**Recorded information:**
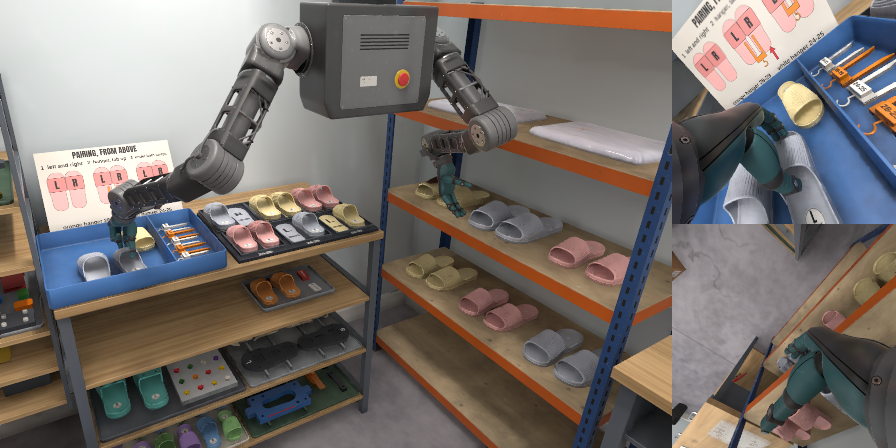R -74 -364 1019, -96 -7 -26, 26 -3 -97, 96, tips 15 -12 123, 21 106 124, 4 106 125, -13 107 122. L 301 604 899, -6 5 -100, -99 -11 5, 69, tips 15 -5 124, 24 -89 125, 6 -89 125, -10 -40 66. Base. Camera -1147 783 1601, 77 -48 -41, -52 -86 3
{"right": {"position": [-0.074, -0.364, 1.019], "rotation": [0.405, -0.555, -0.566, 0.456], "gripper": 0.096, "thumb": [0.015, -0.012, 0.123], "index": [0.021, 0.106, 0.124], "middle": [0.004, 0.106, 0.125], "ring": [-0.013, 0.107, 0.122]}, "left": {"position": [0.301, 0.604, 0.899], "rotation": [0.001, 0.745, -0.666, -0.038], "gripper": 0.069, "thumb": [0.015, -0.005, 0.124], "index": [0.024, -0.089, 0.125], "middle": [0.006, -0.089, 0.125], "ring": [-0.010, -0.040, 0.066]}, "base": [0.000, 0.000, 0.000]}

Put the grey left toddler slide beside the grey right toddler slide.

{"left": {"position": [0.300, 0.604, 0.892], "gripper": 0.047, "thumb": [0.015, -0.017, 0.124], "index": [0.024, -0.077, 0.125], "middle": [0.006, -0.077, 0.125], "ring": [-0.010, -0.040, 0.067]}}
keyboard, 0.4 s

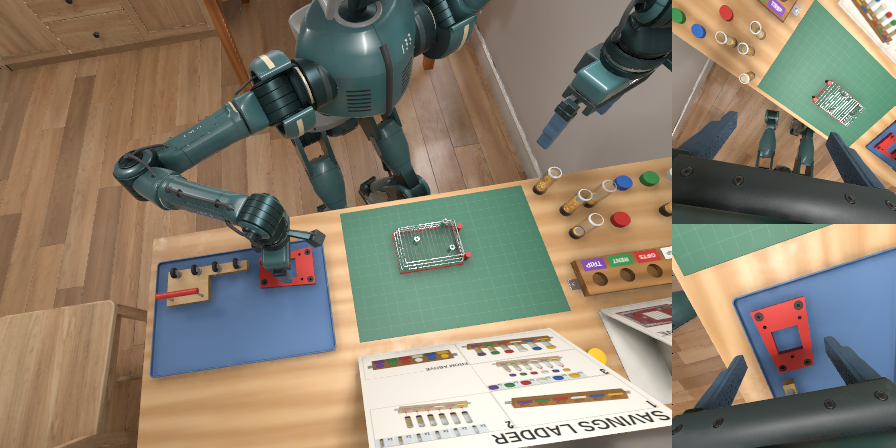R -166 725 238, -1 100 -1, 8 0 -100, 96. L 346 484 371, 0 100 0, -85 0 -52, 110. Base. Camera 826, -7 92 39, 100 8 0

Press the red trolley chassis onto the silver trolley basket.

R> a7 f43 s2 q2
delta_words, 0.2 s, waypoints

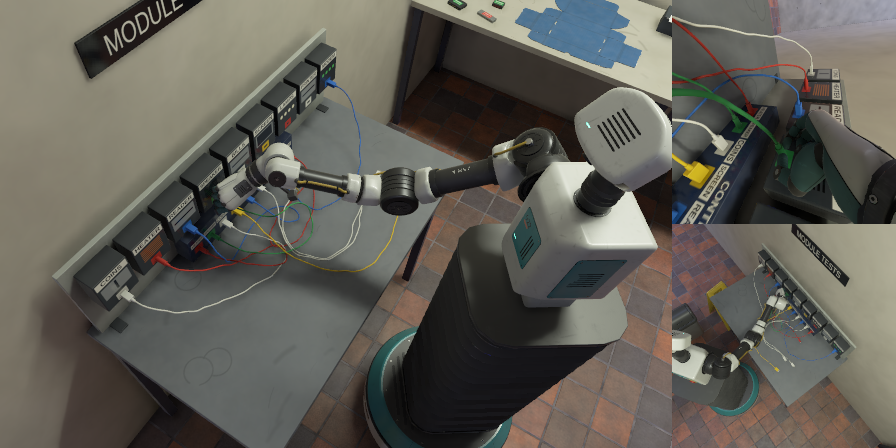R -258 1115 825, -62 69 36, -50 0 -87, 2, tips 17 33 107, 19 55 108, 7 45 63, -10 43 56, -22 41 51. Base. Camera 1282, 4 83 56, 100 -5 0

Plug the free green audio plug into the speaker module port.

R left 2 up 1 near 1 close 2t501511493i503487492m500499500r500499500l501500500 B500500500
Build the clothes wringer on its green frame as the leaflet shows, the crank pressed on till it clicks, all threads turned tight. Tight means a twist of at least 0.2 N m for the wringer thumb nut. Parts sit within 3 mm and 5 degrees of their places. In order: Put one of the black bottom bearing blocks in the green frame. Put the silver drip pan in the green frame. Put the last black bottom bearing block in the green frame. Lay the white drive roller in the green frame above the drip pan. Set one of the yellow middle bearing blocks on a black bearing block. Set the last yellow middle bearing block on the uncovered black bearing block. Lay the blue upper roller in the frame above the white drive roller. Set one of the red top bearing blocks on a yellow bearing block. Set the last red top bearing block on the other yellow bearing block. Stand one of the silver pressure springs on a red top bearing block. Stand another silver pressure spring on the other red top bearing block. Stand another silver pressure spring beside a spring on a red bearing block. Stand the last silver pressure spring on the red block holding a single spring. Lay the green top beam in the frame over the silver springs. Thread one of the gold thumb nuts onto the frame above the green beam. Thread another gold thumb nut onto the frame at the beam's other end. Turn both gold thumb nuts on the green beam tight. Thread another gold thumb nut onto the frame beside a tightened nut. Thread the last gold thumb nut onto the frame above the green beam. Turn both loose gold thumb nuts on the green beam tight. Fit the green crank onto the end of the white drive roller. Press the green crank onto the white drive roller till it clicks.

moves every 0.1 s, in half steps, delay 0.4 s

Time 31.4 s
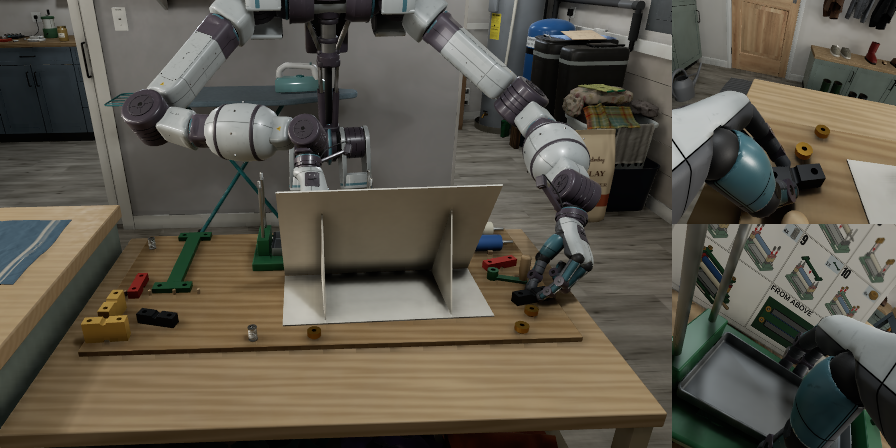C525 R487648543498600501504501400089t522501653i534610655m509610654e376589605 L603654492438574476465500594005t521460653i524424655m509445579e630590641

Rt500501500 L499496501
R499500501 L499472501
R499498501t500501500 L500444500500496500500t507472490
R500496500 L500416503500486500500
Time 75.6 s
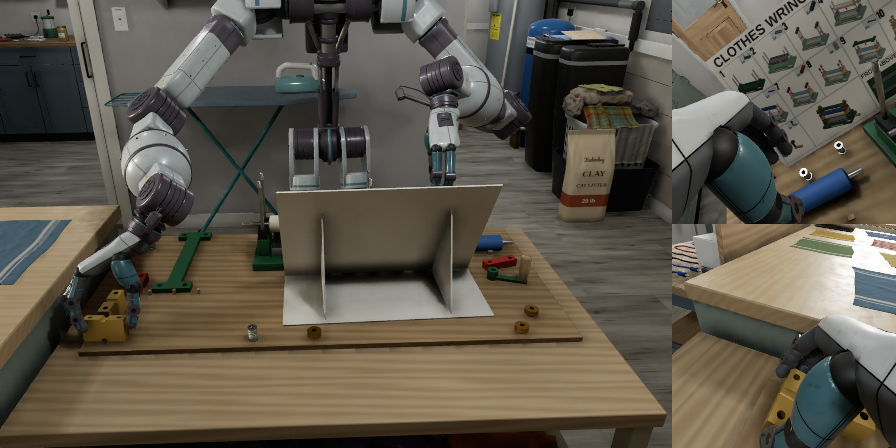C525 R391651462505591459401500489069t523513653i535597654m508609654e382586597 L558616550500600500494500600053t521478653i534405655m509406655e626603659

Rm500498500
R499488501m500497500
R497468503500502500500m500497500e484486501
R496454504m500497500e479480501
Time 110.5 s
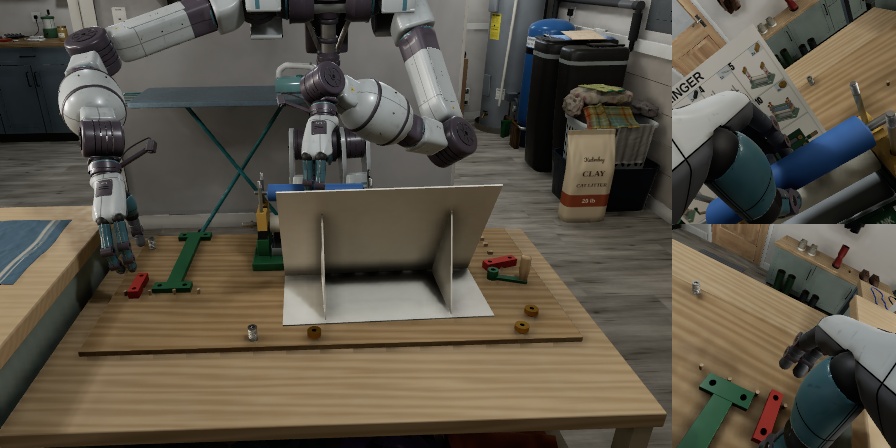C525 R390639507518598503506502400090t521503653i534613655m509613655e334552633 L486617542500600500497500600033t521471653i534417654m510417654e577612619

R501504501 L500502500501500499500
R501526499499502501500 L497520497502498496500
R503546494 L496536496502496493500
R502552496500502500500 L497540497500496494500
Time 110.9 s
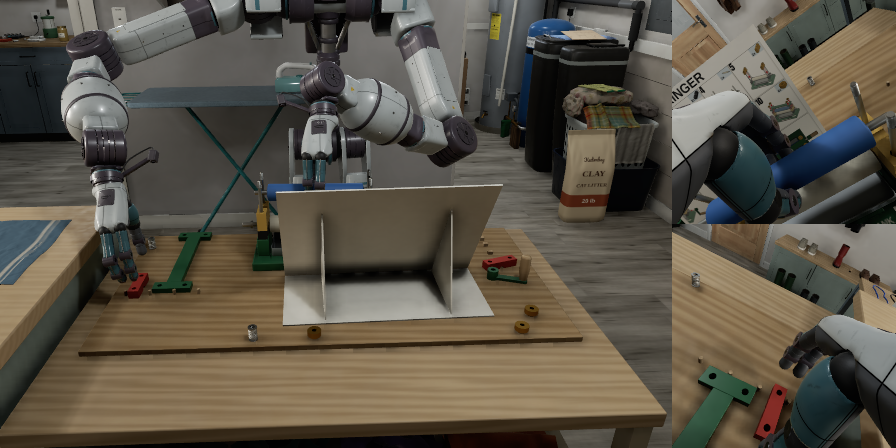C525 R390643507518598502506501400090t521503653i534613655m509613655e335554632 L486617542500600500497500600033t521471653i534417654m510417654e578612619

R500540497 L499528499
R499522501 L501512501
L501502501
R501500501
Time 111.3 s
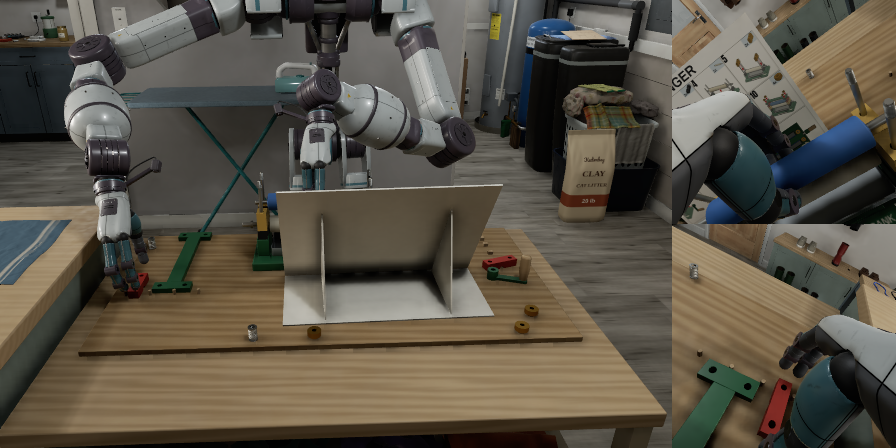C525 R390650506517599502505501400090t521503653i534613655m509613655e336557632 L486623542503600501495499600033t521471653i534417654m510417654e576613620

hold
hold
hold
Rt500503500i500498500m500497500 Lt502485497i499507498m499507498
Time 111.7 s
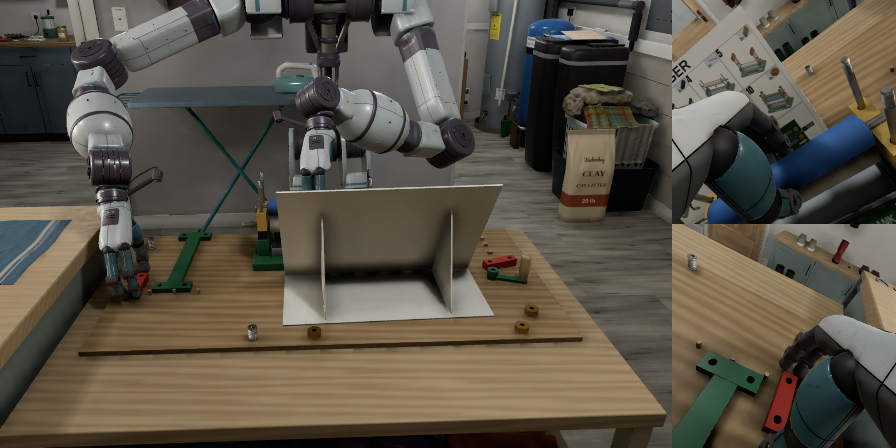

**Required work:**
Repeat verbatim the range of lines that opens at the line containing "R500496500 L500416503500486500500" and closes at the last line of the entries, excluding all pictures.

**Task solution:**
R500496500 L500416503500486500500
Time 75.6 s
C525 R391651462505591459401500489069t523513653i535597654m508609654e382586597 L558616550500600500494500600053t521478653i534405655m509406655e626603659

Rm500498500
R499488501m500497500
R497468503500502500500m500497500e484486501
R496454504m500497500e479480501
Time 110.5 s
C525 R390639507518598503506502400090t521503653i534613655m509613655e334552633 L486617542500600500497500600033t521471653i534417654m510417654e577612619

R501504501 L500502500501500499500
R501526499499502501500 L497520497502498496500
R503546494 L496536496502496493500
R502552496500502500500 L497540497500496494500
Time 110.9 s
C525 R390643507518598502506501400090t521503653i534613655m509613655e335554632 L486617542500600500497500600033t521471653i534417654m510417654e578612619

R500540497 L499528499
R499522501 L501512501
L501502501
R501500501
Time 111.3 s
C525 R390650506517599502505501400090t521503653i534613655m509613655e336557632 L486623542503600501495499600033t521471653i534417654m510417654e576613620

hold
hold
hold
Rt500503500i500498500m500497500 Lt502485497i499507498m499507498
Time 111.7 s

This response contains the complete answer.